Secondly, we need to install flac. Flac is not instlled by default.
"yum install flac"
 

wardmundy

Nerd Uno
Joined
Oct 12, 2007
Messages
19,201
Reaction score
5,220
Flac IS installed on all new PIAF2 systems.

If your older system doesn't have it: yum install flac

Appears to work fine on systems back as far as Asterisk 1.4 once the yum command above is run.

Dialplan examples were just examples. :wink5:
 

phinphan

Active Member
Joined
Oct 19, 2007
Messages
641
Reaction score
130
I tried out the sample code and it works. Now if we could get the email along with the voice file as an attachment, it could have some real good use. Sort of like how Google Voice does the translation and also gives you the recording.
 
Joined
Jun 29, 2009
Messages
258
Reaction score
0
I tried out the sample code and it works. Now if we could get the email along with the voice file as an attachment, it could have some real good use. Sort of like how Google Voice does the translation and also gives you the recording.

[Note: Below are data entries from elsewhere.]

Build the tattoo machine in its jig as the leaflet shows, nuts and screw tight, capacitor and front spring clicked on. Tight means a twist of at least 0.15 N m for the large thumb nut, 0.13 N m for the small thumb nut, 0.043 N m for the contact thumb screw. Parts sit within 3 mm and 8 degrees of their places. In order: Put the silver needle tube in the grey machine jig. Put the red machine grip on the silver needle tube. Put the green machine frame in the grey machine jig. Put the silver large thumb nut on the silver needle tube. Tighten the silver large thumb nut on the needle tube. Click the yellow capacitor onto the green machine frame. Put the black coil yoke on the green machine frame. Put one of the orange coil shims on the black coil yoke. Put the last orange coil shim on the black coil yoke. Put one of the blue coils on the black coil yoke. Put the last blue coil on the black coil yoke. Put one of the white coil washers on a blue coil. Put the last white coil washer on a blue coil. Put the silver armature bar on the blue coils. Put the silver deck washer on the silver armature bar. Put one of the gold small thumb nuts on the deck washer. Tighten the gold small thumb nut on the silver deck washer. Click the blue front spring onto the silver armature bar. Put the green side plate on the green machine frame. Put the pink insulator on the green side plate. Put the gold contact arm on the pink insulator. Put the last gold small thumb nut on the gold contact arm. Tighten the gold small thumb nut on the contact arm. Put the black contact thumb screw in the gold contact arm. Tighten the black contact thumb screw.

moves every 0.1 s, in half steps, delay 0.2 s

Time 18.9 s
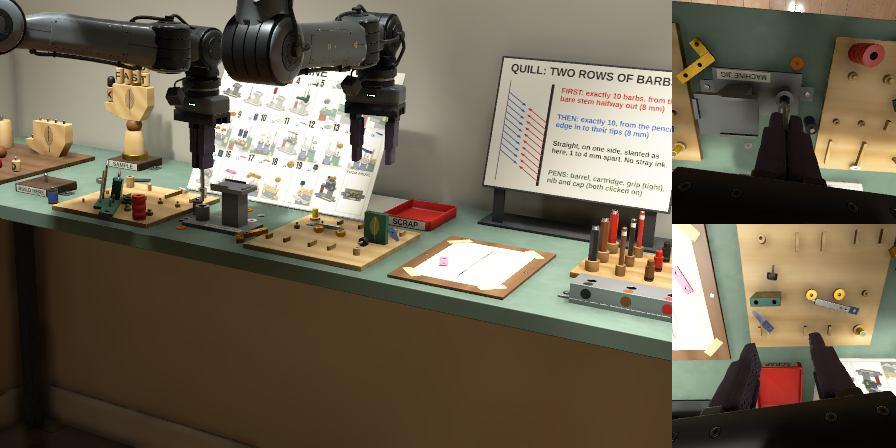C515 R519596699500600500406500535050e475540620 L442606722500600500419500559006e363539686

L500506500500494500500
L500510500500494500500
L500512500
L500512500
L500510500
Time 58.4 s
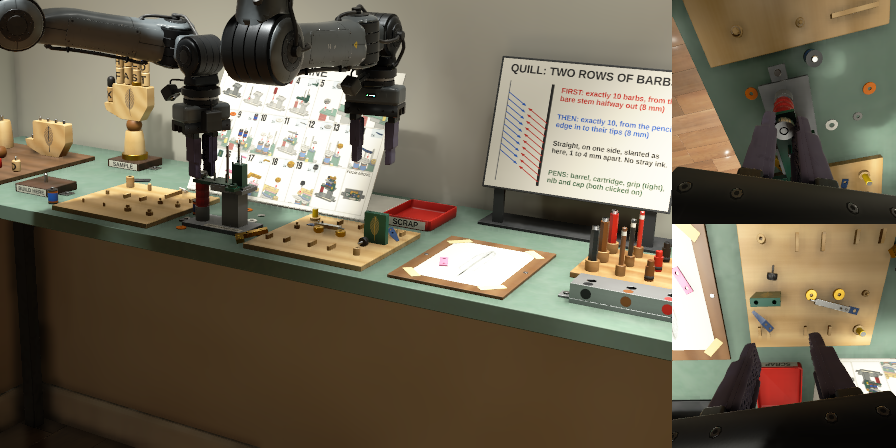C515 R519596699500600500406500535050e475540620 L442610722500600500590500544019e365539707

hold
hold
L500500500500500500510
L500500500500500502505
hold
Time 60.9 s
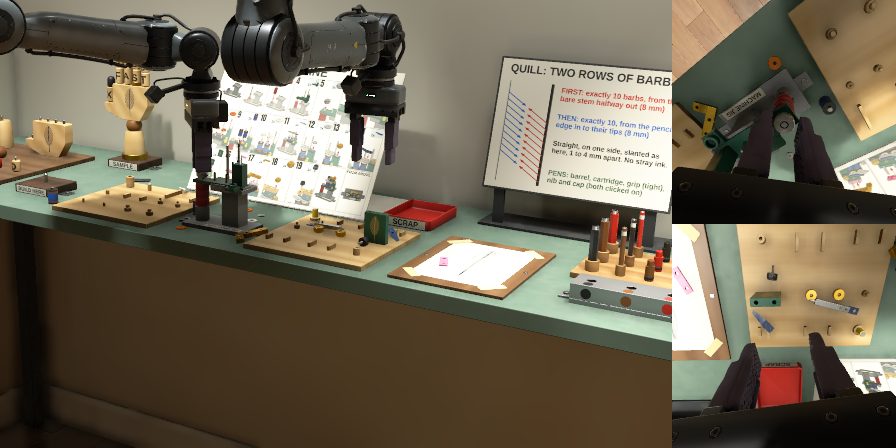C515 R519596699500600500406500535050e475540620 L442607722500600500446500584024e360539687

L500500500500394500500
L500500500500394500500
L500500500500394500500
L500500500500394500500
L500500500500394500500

I may be entirely wrong about this (wouldn't be the first time) but I believe that whatever sends out the voicemail notifications is an internal function of Asterisk, not a part of PiaF or FPBX (though they let you configure it more easily). I think that in order to do what you're suggesting, you'd have to disable Asterisk's VM notification and write your own code to perform the same function, but also add the transcription. Unless, of course, you can figure out how to hack Asterisk's code, and that world probably get broken every time Asterisk was upgraded. And I doubt Digium would support such a thing, precisely because of the potential legal pitfalls discussed earlier in this thread.

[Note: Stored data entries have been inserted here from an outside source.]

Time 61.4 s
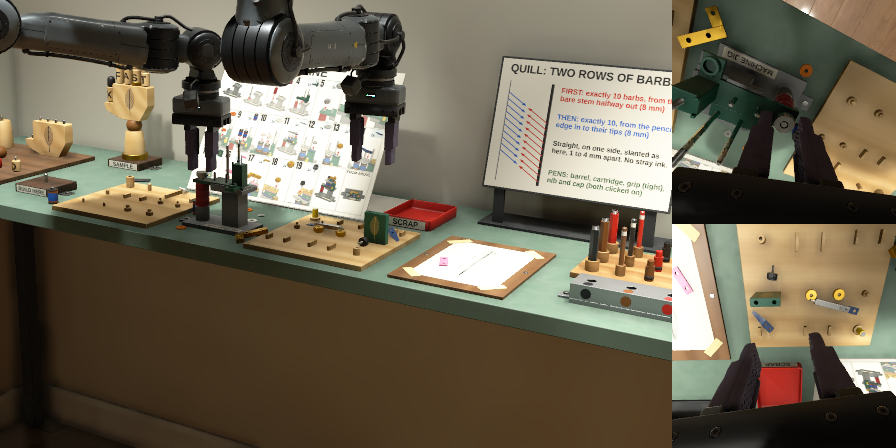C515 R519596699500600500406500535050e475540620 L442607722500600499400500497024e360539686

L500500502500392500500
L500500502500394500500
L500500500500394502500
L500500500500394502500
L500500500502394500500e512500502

This is not to say that what you want cannot be done, it's just that I think we're talking more than a few lines of added code here. This could potentially be a very non-trivial project, that no one could ever make a dime on. Again, I may not have the foggiest clue what I am talking about here, so perhaps those who are more into coding would care to comment.
 

phinphan

Active Member
Joined
Oct 19, 2007
Messages
641
Reaction score
130
I think it is right here at this point where the file would need to be included:

exten => 788,n,Noop(= Script returned: ${status} , ${id} , ${confidence} , ${utterance} =)
exten => 788,n,System(echo "${utterance}" | mail -s "Dictation from ${NAME} converted to text with ${confidence} confidence" ${DICTEMAIL});

The speech-recog.agi script would need to return the variable tmpname to the dialplan which would attach the file to the email generated above. Then the dialplan would need to delete the file (if it has permission to do so or call a new agi script to delete the file once it has been emailed). In addition the following language in the speech-recog.agi would probably need to be commented out:
if ($tmpname) {
print STDERR "$name Cleaning temp files.\n" if ($debug);
unlink glob "$tmpname*";

That is the way it appears to this interested non-programmer. I think I will look at how the normal voice dictation dialplan works and see if that provides any clues on how to make this happen. A neat project for a long weekend.
 
Joined
Jun 29, 2009
Messages
258
Reaction score
0
I think it is right here at this point where the file would need to be included:

exten => 788,n,Noop(= Script returned: ${status} , ${id} , ${confidence} , ${utterance} =)
exten => 788,n,System(echo "${utterance}" | mail -s "Dictation from ${NAME} converted to text with ${confidence} confidence" ${DICTEMAIL});

The speech-recog.agi script would need to return the variable tmpname to the dialplan which would attach the file to the email generated above. Then the dialplan would need to delete the file (if it has permission to do so or call a new agi script to delete the file once it has been emailed). In addition the following language in the speech-recog.agi would probably need to be commented out:
if ($tmpname) {
print STDERR "$name Cleaning temp files.\n" if ($debug);
unlink glob "$tmpname*";

That is the way it appears to this interested non-programmer. I think I will look at how the normal voice dictation dialplan works and see if that provides any clues on how to make this happen. A neat project for a long weekend.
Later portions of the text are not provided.